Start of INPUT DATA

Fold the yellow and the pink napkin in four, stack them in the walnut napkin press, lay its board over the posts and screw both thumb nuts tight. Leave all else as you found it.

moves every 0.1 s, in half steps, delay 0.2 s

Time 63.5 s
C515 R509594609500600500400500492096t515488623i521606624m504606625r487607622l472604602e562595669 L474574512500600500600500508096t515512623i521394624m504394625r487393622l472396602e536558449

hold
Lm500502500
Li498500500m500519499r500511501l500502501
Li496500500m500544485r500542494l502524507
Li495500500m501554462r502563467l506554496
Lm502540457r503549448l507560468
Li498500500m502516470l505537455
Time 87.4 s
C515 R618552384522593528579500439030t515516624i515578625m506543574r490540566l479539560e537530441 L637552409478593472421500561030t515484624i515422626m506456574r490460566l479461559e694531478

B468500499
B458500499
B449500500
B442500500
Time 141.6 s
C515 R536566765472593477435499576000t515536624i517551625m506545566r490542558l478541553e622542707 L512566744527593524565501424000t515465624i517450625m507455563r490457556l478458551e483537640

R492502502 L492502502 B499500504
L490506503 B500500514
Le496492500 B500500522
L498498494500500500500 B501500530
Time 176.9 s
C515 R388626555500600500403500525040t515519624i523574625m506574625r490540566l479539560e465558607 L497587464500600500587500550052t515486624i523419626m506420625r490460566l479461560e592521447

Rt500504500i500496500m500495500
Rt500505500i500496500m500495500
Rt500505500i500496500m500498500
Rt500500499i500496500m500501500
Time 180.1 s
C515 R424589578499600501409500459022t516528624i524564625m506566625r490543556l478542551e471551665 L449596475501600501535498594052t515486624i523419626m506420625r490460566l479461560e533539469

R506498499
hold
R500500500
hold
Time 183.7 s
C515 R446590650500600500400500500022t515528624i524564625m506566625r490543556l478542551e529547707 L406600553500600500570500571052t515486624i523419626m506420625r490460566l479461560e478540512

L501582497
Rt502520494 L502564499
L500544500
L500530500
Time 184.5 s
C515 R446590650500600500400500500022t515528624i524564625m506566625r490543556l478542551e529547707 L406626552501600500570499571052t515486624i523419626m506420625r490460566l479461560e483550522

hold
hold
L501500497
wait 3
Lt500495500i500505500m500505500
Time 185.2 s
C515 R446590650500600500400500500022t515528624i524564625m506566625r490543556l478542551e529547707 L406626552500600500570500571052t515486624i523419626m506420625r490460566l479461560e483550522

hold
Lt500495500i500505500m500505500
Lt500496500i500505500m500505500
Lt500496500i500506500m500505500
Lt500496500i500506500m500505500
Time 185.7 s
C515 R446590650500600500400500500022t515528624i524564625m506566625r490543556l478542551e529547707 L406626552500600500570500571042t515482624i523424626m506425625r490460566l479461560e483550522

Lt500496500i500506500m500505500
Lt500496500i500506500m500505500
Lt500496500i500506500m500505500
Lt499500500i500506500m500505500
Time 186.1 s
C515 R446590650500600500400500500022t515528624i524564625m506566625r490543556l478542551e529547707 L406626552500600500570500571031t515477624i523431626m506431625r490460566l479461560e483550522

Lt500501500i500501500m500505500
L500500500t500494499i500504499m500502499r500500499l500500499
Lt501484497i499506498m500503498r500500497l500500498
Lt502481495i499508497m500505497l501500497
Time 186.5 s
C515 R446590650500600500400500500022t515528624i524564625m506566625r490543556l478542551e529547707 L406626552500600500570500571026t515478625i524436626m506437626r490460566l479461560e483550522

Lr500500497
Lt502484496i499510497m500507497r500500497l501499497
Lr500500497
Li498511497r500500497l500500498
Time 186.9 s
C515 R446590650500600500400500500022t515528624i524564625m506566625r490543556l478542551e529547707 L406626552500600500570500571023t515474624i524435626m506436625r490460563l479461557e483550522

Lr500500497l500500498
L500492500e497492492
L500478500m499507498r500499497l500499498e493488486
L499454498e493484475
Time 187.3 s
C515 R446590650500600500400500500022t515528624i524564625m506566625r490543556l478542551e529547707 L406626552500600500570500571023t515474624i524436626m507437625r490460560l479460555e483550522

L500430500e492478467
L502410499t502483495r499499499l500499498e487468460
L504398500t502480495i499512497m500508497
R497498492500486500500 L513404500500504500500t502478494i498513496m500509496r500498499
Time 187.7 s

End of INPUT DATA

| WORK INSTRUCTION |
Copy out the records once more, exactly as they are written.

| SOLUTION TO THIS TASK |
Fold the yellow and the pink napkin in four, stack them in the walnut napkin press, lay its board over the posts and screw both thumb nuts tight. Leave all else as you found it.

moves every 0.1 s, in half steps, delay 0.2 s

Time 63.5 s
C515 R509594609500600500400500492096t515488623i521606624m504606625r487607622l472604602e562595669 L474574512500600500600500508096t515512623i521394624m504394625r487393622l472396602e536558449

hold
Lm500502500
Li498500500m500519499r500511501l500502501
Li496500500m500544485r500542494l502524507
Li495500500m501554462r502563467l506554496
Lm502540457r503549448l507560468
Li498500500m502516470l505537455
Time 87.4 s
C515 R618552384522593528579500439030t515516624i515578625m506543574r490540566l479539560e537530441 L637552409478593472421500561030t515484624i515422626m506456574r490460566l479461559e694531478

B468500499
B458500499
B449500500
B442500500
Time 141.6 s
C515 R536566765472593477435499576000t515536624i517551625m506545566r490542558l478541553e622542707 L512566744527593524565501424000t515465624i517450625m507455563r490457556l478458551e483537640

R492502502 L492502502 B499500504
L490506503 B500500514
Le496492500 B500500522
L498498494500500500500 B501500530
Time 176.9 s
C515 R388626555500600500403500525040t515519624i523574625m506574625r490540566l479539560e465558607 L497587464500600500587500550052t515486624i523419626m506420625r490460566l479461560e592521447

Rt500504500i500496500m500495500
Rt500505500i500496500m500495500
Rt500505500i500496500m500498500
Rt500500499i500496500m500501500
Time 180.1 s
C515 R424589578499600501409500459022t516528624i524564625m506566625r490543556l478542551e471551665 L449596475501600501535498594052t515486624i523419626m506420625r490460566l479461560e533539469

R506498499
hold
R500500500
hold
Time 183.7 s
C515 R446590650500600500400500500022t515528624i524564625m506566625r490543556l478542551e529547707 L406600553500600500570500571052t515486624i523419626m506420625r490460566l479461560e478540512

L501582497
Rt502520494 L502564499
L500544500
L500530500
Time 184.5 s
C515 R446590650500600500400500500022t515528624i524564625m506566625r490543556l478542551e529547707 L406626552501600500570499571052t515486624i523419626m506420625r490460566l479461560e483550522

hold
hold
L501500497
wait 3
Lt500495500i500505500m500505500
Time 185.2 s
C515 R446590650500600500400500500022t515528624i524564625m506566625r490543556l478542551e529547707 L406626552500600500570500571052t515486624i523419626m506420625r490460566l479461560e483550522

hold
Lt500495500i500505500m500505500
Lt500496500i500505500m500505500
Lt500496500i500506500m500505500
Lt500496500i500506500m500505500
Time 185.7 s
C515 R446590650500600500400500500022t515528624i524564625m506566625r490543556l478542551e529547707 L406626552500600500570500571042t515482624i523424626m506425625r490460566l479461560e483550522

Lt500496500i500506500m500505500
Lt500496500i500506500m500505500
Lt500496500i500506500m500505500
Lt499500500i500506500m500505500
Time 186.1 s
C515 R446590650500600500400500500022t515528624i524564625m506566625r490543556l478542551e529547707 L406626552500600500570500571031t515477624i523431626m506431625r490460566l479461560e483550522

Lt500501500i500501500m500505500
L500500500t500494499i500504499m500502499r500500499l500500499
Lt501484497i499506498m500503498r500500497l500500498
Lt502481495i499508497m500505497l501500497
Time 186.5 s
C515 R446590650500600500400500500022t515528624i524564625m506566625r490543556l478542551e529547707 L406626552500600500570500571026t515478625i524436626m506437626r490460566l479461560e483550522

Lr500500497
Lt502484496i499510497m500507497r500500497l501499497
Lr500500497
Li498511497r500500497l500500498
Time 186.9 s
C515 R446590650500600500400500500022t515528624i524564625m506566625r490543556l478542551e529547707 L406626552500600500570500571023t515474624i524435626m506436625r490460563l479461557e483550522

Lr500500497l500500498
L500492500e497492492
L500478500m499507498r500499497l500499498e493488486
L499454498e493484475
Time 187.3 s
C515 R446590650500600500400500500022t515528624i524564625m506566625r490543556l478542551e529547707 L406626552500600500570500571023t515474624i524436626m507437625r490460560l479460555e483550522

L500430500e492478467
L502410499t502483495r499499499l500499498e487468460
L504398500t502480495i499512497m500508497
R497498492500486500500 L513404500500504500500t502478494i498513496m500509496r500498499
Time 187.7 s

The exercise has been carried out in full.